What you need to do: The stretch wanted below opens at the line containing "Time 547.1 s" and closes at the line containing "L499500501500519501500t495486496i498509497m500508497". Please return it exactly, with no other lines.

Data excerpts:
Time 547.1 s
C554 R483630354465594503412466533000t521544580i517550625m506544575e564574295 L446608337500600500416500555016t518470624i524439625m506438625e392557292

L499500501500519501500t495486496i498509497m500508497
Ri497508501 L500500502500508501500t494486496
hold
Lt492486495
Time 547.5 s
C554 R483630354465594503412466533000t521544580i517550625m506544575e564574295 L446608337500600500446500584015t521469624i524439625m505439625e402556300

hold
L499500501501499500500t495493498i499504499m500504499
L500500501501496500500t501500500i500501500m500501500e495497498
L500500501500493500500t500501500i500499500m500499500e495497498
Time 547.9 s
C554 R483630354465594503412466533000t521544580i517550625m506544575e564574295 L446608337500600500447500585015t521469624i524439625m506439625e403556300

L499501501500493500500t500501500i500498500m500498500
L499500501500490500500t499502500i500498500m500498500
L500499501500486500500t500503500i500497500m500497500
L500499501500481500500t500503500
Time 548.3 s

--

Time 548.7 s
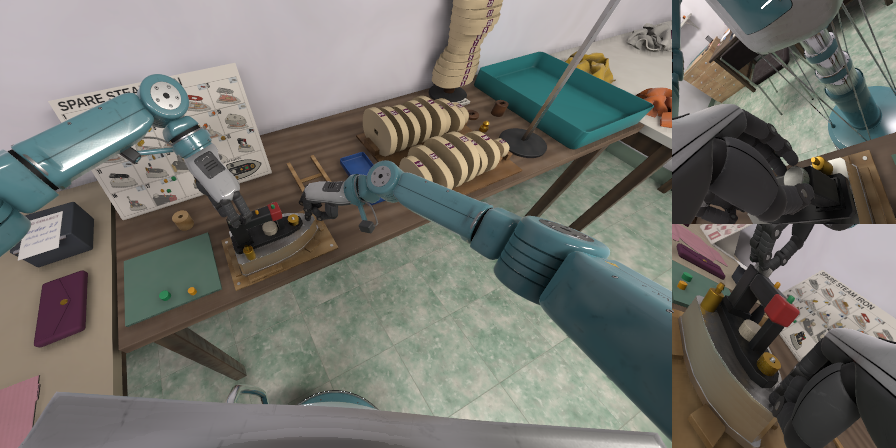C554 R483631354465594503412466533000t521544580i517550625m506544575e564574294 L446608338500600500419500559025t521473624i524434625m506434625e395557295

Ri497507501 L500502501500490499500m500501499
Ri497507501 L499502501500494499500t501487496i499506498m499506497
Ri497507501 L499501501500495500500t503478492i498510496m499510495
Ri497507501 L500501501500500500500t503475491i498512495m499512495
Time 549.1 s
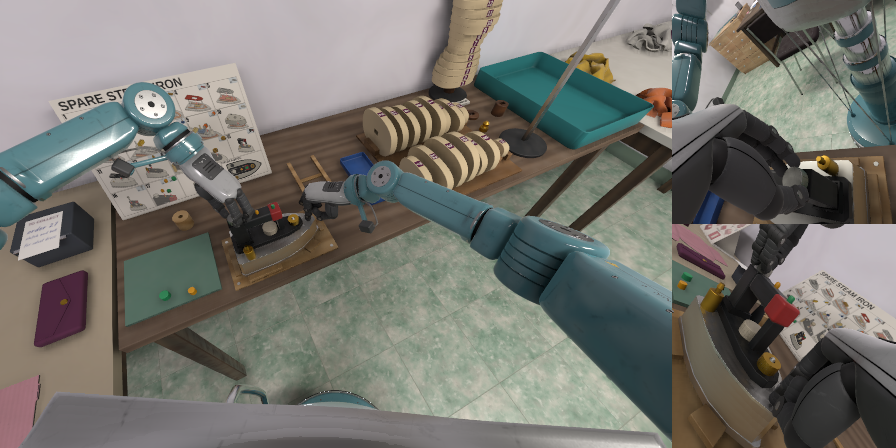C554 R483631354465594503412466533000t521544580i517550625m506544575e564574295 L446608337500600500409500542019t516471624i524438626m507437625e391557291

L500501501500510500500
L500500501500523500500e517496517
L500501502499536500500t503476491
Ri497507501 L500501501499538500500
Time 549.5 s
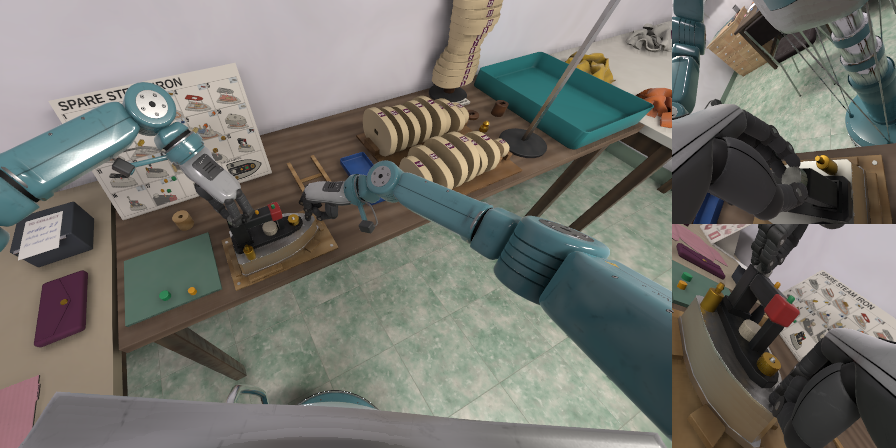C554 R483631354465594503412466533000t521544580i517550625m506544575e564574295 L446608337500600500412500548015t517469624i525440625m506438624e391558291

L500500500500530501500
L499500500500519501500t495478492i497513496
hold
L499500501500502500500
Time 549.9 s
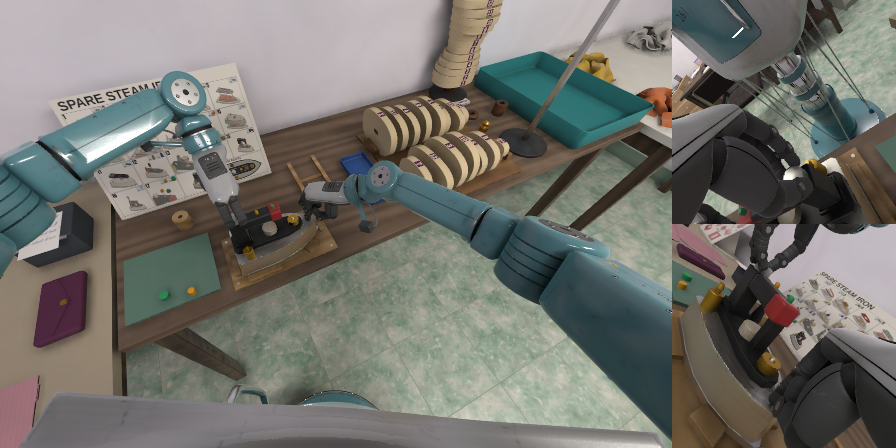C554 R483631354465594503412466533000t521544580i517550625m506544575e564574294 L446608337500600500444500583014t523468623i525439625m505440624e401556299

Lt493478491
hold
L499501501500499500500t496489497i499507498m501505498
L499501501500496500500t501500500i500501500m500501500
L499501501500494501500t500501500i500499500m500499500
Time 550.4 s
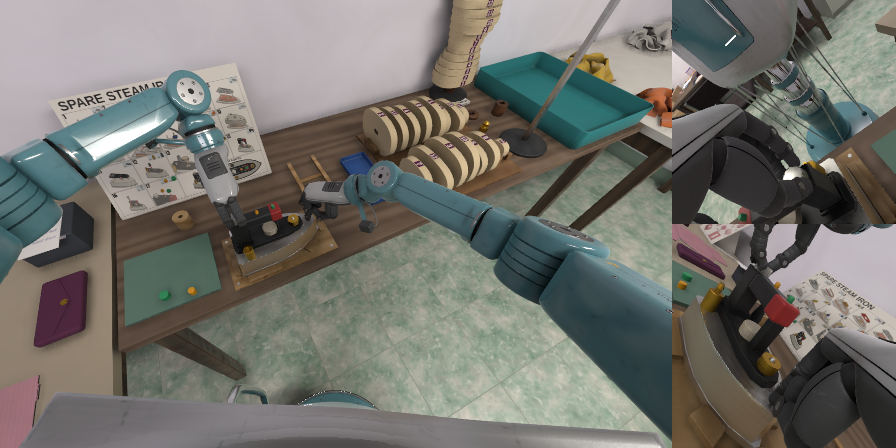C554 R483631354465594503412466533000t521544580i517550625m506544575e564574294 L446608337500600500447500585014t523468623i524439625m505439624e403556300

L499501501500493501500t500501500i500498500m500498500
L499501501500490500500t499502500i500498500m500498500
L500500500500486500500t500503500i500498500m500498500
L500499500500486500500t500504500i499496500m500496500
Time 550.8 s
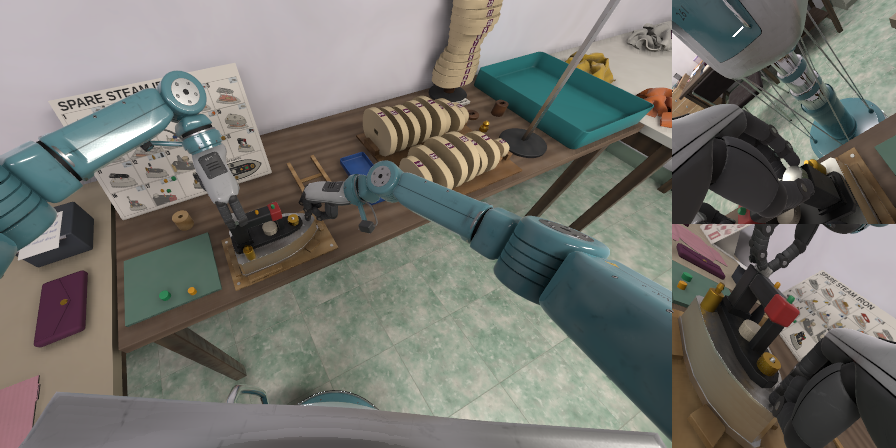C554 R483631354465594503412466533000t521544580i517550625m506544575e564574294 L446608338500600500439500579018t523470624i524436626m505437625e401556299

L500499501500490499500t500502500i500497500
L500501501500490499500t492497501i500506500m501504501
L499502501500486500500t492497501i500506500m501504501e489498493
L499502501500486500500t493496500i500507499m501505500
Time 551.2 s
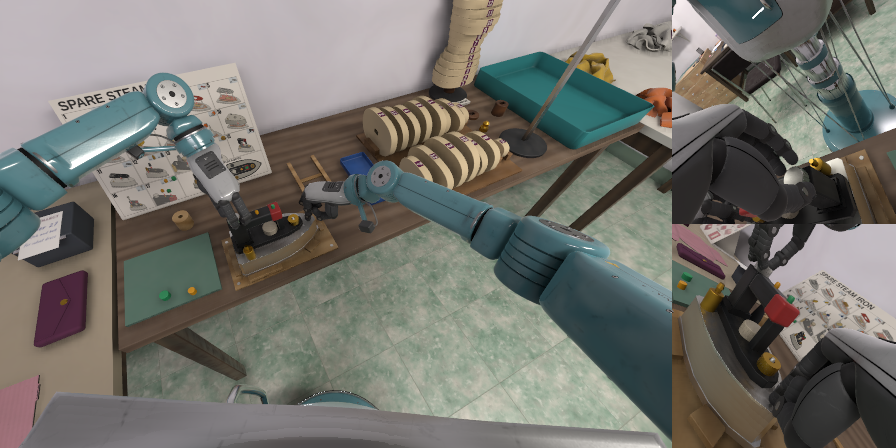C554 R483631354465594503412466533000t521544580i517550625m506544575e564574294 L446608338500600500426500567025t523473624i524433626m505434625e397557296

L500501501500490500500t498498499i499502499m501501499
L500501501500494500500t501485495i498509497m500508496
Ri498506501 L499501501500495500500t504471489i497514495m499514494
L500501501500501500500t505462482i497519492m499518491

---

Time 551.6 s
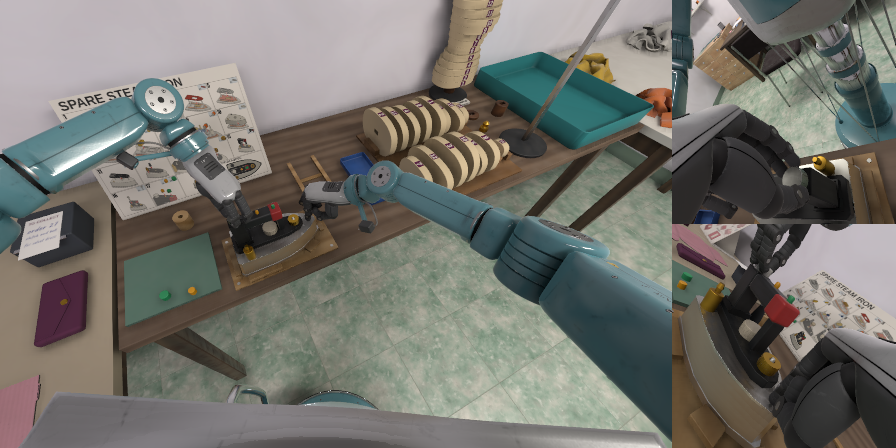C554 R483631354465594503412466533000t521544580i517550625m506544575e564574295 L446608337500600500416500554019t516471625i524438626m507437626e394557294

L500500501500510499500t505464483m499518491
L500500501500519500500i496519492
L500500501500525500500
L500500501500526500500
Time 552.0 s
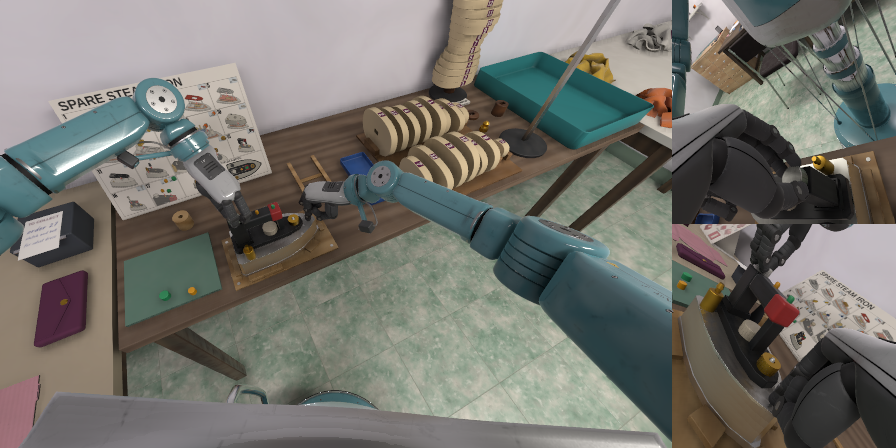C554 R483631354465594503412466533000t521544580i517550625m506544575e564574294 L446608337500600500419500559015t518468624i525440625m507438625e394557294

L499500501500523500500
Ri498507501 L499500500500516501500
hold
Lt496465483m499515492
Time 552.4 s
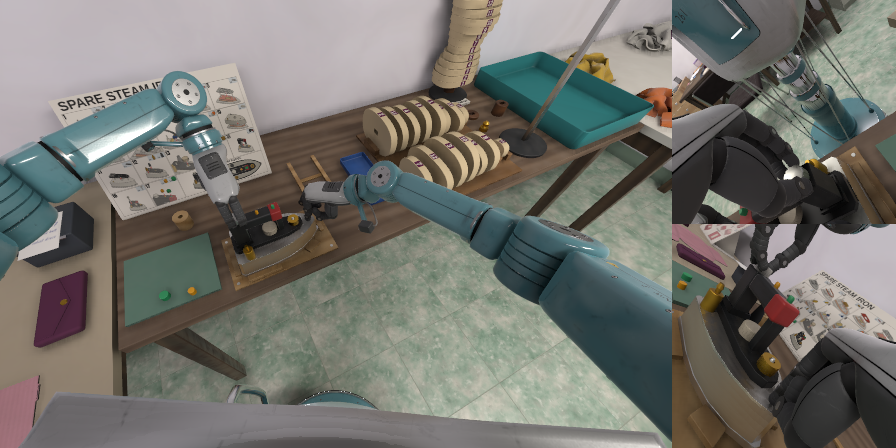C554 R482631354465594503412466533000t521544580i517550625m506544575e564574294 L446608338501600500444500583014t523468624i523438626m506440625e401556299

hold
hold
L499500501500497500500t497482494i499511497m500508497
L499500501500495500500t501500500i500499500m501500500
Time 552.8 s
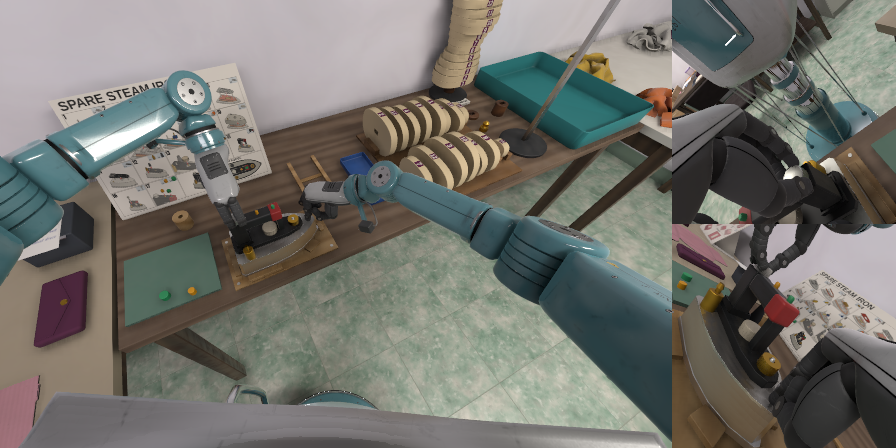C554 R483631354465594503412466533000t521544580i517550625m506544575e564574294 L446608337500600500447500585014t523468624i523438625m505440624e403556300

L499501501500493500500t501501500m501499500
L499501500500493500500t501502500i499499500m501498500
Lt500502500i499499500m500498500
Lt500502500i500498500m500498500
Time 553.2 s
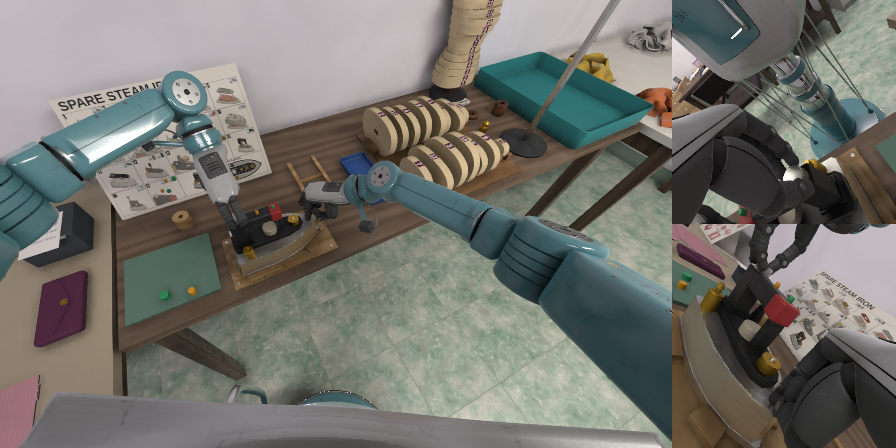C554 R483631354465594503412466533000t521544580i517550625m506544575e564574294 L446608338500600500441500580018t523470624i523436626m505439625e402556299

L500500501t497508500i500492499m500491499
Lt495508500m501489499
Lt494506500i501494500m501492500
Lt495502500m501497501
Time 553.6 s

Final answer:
Time 547.1 s
C554 R483630354465594503412466533000t521544580i517550625m506544575e564574295 L446608337500600500416500555016t518470624i524439625m506438625e392557292

L499500501500519501500t495486496i498509497m500508497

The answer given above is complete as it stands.